Bug #119531 Optimizer should use a short-circuit DESC scan for SELECT MAX(PK) WHERE ...
Submitted: 9 Dec 14:40 Modified: 11 Dec 8:27
Reporter: Michael Adelson Email Updates:
Status: Verified Impact on me:
None 
Category:MySQL Server: Optimizer Severity:S5 (Performance)
Version:8.4.6 OS:Any
Assigned to: CPU Architecture:Any
Tags: MAX, optimization, query plan, query planner

[9 Dec 14:40] Michael Adelson
Description:
Assume we have a large table with primary key "id".

The following query is very fast as expected:
```
SELECT MAX(id) FROM my_table
```

Often, you want to find the max ID with a WHERE condition. For example, on a table with a created_at timestamp but no index on created_at you might want to find the ID corresponding to a certain timestamp.

What we'd like for the query engine to do is scan backwards from the highest ID and short-circuit once it finds the first ID matching the where clause. This will give very good performance if the where clause is met early in the scan and degrade to a full scan if it doesn't.

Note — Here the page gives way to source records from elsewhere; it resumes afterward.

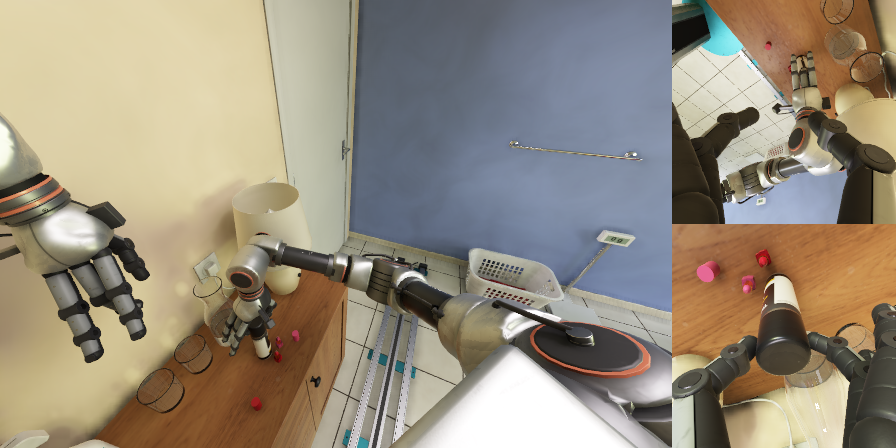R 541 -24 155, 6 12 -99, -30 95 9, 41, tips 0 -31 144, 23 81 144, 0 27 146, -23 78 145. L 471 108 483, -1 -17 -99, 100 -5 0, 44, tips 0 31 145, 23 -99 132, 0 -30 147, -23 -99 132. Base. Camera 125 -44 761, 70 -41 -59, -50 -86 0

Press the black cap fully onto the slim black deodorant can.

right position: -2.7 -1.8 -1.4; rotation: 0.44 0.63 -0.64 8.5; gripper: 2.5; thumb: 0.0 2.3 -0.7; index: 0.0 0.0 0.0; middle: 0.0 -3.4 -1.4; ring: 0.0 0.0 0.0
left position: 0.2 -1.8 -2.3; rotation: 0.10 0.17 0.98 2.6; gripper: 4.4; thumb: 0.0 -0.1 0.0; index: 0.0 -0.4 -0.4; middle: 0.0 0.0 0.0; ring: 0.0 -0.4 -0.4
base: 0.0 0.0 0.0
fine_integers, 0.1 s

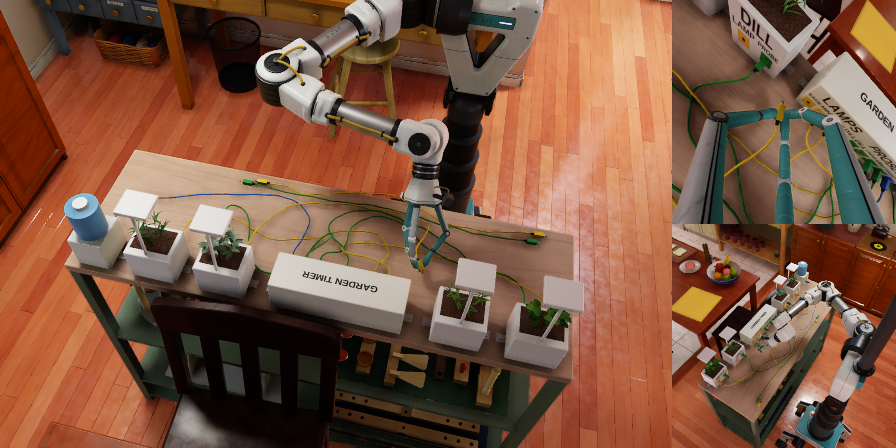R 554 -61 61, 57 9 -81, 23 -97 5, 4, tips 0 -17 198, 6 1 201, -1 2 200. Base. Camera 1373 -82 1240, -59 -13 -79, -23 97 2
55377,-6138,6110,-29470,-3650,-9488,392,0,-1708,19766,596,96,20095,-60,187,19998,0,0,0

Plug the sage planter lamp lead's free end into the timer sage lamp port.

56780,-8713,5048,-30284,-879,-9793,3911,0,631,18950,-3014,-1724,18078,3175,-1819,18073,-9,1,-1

The naive way to do this is:
```
SELECT MAX(id) FROM my_table WHERE created_at < '...'
```

However, this query does not perform optimally; it's performance is unchanged if MAX is replaced with an aggregate like SUM which does not permit short-circuiting.

This less-obvious query does use the desired algorithm and is significantly faster on real use-cases:
```
SELECT id FROM my_table WHERE created_at < '...' ORDER BY id DESC LIMIT 1
```

How to repeat:
The performance difference reproduces reliably for me on large tables (e.g. 2.5MM rows), with the ORDER BY LIMIT 1 variant being ~20x faster than MAX for my use-case.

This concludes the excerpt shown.